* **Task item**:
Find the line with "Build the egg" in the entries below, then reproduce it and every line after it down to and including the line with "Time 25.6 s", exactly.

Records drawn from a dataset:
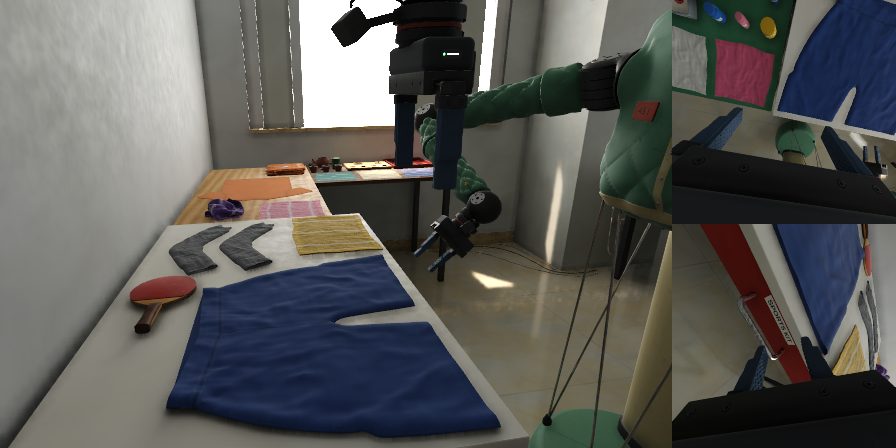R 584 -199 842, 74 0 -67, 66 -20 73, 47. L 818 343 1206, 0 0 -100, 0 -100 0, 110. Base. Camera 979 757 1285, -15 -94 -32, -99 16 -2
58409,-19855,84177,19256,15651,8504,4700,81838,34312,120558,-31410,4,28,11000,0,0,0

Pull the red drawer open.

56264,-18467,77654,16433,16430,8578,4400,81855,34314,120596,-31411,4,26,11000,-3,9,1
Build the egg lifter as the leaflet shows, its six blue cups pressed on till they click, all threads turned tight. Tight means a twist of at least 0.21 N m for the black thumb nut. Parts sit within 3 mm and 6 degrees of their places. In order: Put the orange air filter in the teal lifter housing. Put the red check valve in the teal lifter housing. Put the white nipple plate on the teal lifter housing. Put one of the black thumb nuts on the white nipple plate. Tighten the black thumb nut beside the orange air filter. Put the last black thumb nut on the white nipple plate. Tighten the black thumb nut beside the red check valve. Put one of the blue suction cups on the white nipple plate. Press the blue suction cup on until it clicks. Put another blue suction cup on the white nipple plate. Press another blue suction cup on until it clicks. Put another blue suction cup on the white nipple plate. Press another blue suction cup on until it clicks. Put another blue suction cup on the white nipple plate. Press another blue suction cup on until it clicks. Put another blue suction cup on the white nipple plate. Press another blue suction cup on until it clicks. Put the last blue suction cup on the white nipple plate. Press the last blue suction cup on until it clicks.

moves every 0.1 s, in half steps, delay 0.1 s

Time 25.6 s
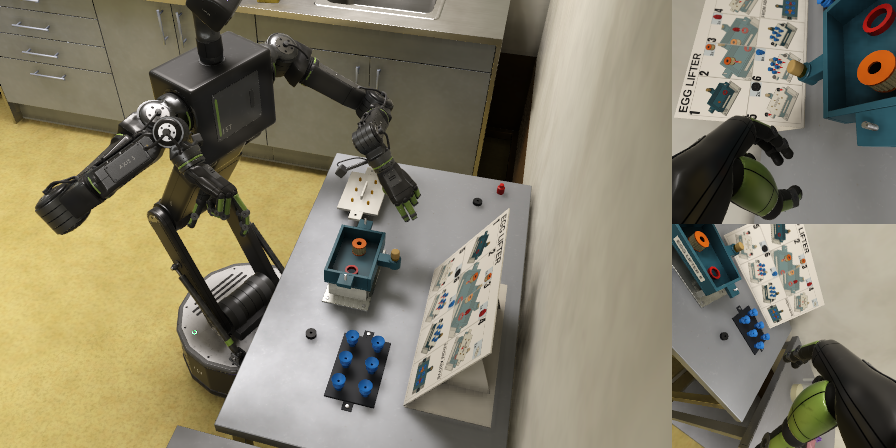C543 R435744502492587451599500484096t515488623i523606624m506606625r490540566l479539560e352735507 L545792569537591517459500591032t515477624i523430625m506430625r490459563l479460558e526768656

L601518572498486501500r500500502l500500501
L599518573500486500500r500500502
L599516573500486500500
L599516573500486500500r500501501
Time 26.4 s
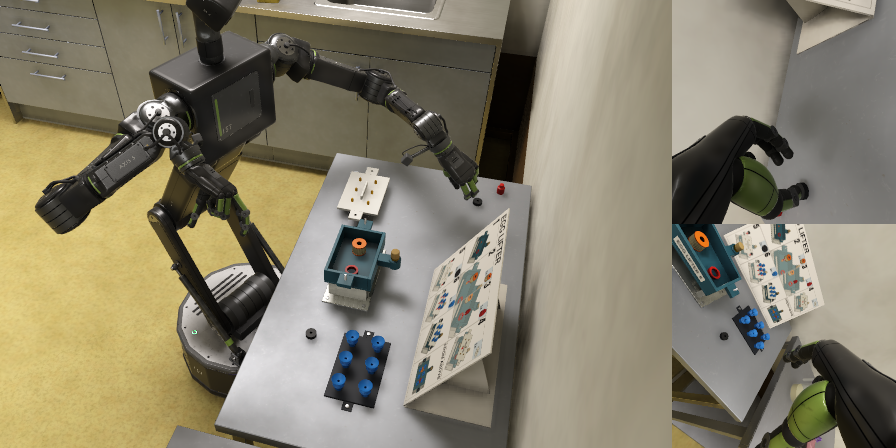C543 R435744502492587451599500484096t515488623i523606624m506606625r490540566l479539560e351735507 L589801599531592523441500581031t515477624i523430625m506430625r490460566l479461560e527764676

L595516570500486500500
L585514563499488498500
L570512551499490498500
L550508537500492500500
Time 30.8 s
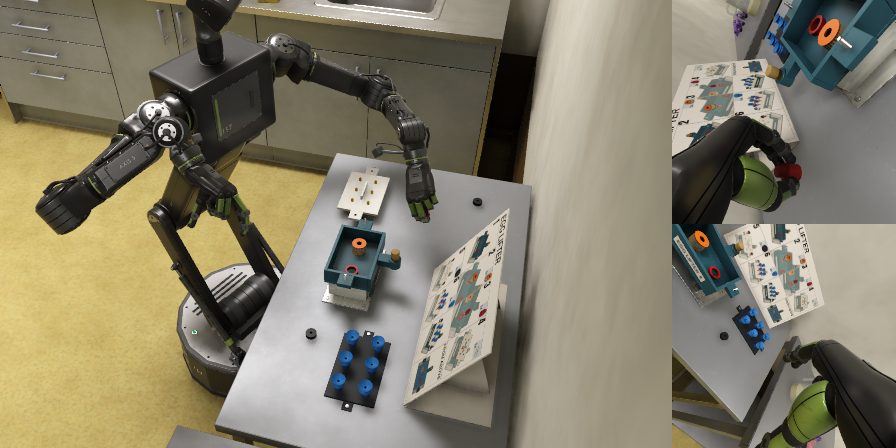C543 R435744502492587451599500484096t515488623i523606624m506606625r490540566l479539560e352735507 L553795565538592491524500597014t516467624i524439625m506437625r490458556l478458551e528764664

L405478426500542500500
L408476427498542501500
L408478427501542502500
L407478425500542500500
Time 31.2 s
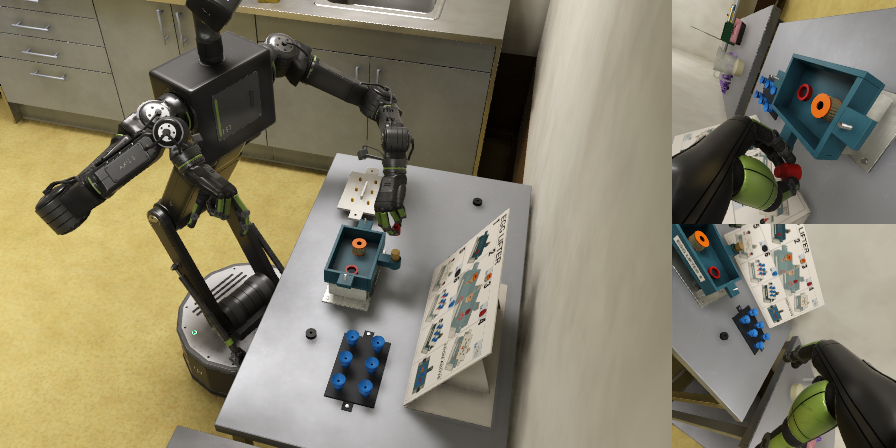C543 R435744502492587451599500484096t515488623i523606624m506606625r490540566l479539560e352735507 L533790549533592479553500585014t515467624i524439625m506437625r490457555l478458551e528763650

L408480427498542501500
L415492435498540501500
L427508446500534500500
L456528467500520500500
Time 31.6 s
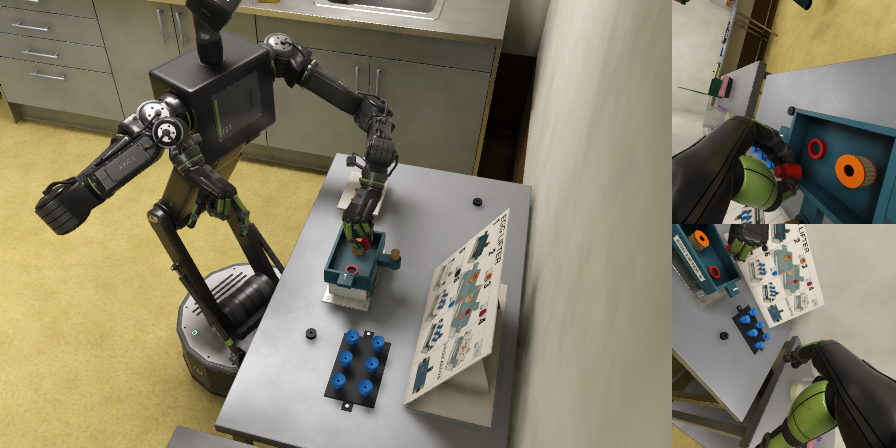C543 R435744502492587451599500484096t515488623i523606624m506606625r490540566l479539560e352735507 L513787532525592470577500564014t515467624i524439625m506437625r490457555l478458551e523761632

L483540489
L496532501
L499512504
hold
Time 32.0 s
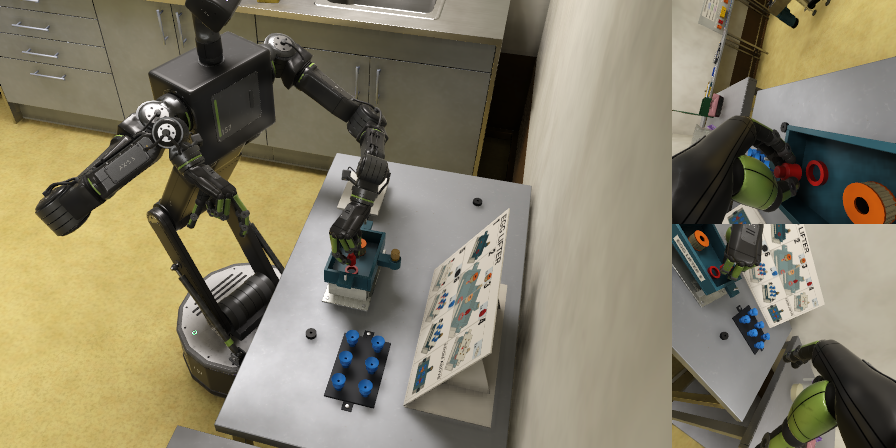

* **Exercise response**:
Build the egg lifter as the leaflet shows, its six blue cups pressed on till they click, all threads turned tight. Tight means a twist of at least 0.21 N m for the black thumb nut. Parts sit within 3 mm and 6 degrees of their places. In order: Put the orange air filter in the teal lifter housing. Put the red check valve in the teal lifter housing. Put the white nipple plate on the teal lifter housing. Put one of the black thumb nuts on the white nipple plate. Tighten the black thumb nut beside the orange air filter. Put the last black thumb nut on the white nipple plate. Tighten the black thumb nut beside the red check valve. Put one of the blue suction cups on the white nipple plate. Press the blue suction cup on until it clicks. Put another blue suction cup on the white nipple plate. Press another blue suction cup on until it clicks. Put another blue suction cup on the white nipple plate. Press another blue suction cup on until it clicks. Put another blue suction cup on the white nipple plate. Press another blue suction cup on until it clicks. Put another blue suction cup on the white nipple plate. Press another blue suction cup on until it clicks. Put the last blue suction cup on the white nipple plate. Press the last blue suction cup on until it clicks.

moves every 0.1 s, in half steps, delay 0.1 s

Time 25.6 s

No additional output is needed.